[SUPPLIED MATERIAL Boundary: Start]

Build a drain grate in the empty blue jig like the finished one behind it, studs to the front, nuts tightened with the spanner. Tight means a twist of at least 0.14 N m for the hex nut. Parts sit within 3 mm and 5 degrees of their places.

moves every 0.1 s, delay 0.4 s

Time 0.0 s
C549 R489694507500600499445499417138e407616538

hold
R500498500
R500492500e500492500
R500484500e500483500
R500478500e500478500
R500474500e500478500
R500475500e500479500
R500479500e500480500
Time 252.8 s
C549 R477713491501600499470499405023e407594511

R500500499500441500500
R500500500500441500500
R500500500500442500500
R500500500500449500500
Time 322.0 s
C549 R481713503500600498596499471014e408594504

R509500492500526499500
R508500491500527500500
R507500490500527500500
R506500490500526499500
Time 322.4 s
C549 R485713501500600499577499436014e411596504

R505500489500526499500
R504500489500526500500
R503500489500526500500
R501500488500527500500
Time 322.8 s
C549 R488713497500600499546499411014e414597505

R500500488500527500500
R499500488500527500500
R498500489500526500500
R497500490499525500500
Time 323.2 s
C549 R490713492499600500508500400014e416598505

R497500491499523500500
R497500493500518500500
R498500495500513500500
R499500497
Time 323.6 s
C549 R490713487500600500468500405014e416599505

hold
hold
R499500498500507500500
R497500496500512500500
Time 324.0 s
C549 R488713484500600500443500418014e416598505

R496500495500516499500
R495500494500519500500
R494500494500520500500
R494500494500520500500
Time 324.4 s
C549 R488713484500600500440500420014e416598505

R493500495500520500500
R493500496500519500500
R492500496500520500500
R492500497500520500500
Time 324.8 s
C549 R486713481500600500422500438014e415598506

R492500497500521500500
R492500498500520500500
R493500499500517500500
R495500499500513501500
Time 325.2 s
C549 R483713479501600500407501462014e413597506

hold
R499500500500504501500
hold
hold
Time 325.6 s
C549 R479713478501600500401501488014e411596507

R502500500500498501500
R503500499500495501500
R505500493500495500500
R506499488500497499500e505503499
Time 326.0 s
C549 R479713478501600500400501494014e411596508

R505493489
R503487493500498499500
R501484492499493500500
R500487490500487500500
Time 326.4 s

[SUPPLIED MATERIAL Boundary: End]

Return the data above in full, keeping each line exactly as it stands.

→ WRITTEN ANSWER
Build a drain grate in the empty blue jig like the finished one behind it, studs to the front, nuts tightened with the spanner. Tight means a twist of at least 0.14 N m for the hex nut. Parts sit within 3 mm and 5 degrees of their places.

moves every 0.1 s, delay 0.4 s

Time 0.0 s
C549 R489694507500600499445499417138e407616538

hold
R500498500
R500492500e500492500
R500484500e500483500
R500478500e500478500
R500474500e500478500
R500475500e500479500
R500479500e500480500
Time 252.8 s
C549 R477713491501600499470499405023e407594511

R500500499500441500500
R500500500500441500500
R500500500500442500500
R500500500500449500500
Time 322.0 s
C549 R481713503500600498596499471014e408594504

R509500492500526499500
R508500491500527500500
R507500490500527500500
R506500490500526499500
Time 322.4 s
C549 R485713501500600499577499436014e411596504

R505500489500526499500
R504500489500526500500
R503500489500526500500
R501500488500527500500
Time 322.8 s
C549 R488713497500600499546499411014e414597505

R500500488500527500500
R499500488500527500500
R498500489500526500500
R497500490499525500500
Time 323.2 s
C549 R490713492499600500508500400014e416598505

R497500491499523500500
R497500493500518500500
R498500495500513500500
R499500497
Time 323.6 s
C549 R490713487500600500468500405014e416599505

hold
hold
R499500498500507500500
R497500496500512500500
Time 324.0 s
C549 R488713484500600500443500418014e416598505

R496500495500516499500
R495500494500519500500
R494500494500520500500
R494500494500520500500
Time 324.4 s
C549 R488713484500600500440500420014e416598505

R493500495500520500500
R493500496500519500500
R492500496500520500500
R492500497500520500500
Time 324.8 s
C549 R486713481500600500422500438014e415598506

R492500497500521500500
R492500498500520500500
R493500499500517500500
R495500499500513501500
Time 325.2 s
C549 R483713479501600500407501462014e413597506

hold
R499500500500504501500
hold
hold
Time 325.6 s
C549 R479713478501600500401501488014e411596507

R502500500500498501500
R503500499500495501500
R505500493500495500500
R506499488500497499500e505503499
Time 326.0 s
C549 R479713478501600500400501494014e411596508

R505493489
R503487493500498499500
R501484492499493500500
R500487490500487500500
Time 326.4 s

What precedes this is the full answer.